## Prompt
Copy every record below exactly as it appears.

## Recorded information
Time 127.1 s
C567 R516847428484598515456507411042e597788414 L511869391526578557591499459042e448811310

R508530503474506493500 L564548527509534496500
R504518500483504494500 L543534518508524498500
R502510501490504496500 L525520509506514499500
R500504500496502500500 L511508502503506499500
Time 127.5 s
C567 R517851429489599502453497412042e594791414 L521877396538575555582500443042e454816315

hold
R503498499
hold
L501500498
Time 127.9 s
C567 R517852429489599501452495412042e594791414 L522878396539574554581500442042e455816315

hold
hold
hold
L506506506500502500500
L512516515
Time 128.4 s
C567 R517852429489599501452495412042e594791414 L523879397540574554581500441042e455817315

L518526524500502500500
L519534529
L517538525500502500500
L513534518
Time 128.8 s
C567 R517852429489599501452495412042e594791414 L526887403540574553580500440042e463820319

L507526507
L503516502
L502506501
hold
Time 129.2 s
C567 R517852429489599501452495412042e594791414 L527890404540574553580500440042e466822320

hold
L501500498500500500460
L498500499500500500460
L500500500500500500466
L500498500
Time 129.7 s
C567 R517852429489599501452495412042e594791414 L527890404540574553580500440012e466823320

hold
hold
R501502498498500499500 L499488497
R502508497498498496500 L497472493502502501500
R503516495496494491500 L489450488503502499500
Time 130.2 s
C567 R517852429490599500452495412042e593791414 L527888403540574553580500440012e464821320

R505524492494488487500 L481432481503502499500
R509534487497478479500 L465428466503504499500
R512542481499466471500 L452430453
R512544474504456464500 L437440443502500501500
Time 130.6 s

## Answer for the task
Time 127.1 s
C567 R516847428484598515456507411042e597788414 L511869391526578557591499459042e448811310

R508530503474506493500 L564548527509534496500
R504518500483504494500 L543534518508524498500
R502510501490504496500 L525520509506514499500
R500504500496502500500 L511508502503506499500
Time 127.5 s
C567 R517851429489599502453497412042e594791414 L521877396538575555582500443042e454816315

hold
R503498499
hold
L501500498
Time 127.9 s
C567 R517852429489599501452495412042e594791414 L522878396539574554581500442042e455816315

hold
hold
hold
L506506506500502500500
L512516515
Time 128.4 s
C567 R517852429489599501452495412042e594791414 L523879397540574554581500441042e455817315

L518526524500502500500
L519534529
L517538525500502500500
L513534518
Time 128.8 s
C567 R517852429489599501452495412042e594791414 L526887403540574553580500440042e463820319

L507526507
L503516502
L502506501
hold
Time 129.2 s
C567 R517852429489599501452495412042e594791414 L527890404540574553580500440042e466822320

hold
L501500498500500500460
L498500499500500500460
L500500500500500500466
L500498500
Time 129.7 s
C567 R517852429489599501452495412042e594791414 L527890404540574553580500440012e466823320

hold
hold
R501502498498500499500 L499488497
R502508497498498496500 L497472493502502501500
R503516495496494491500 L489450488503502499500
Time 130.2 s
C567 R517852429490599500452495412042e593791414 L527888403540574553580500440012e464821320

R505524492494488487500 L481432481503502499500
R509534487497478479500 L465428466503504499500
R512542481499466471500 L452430453
R512544474504456464500 L437440443502500501500
Time 130.6 s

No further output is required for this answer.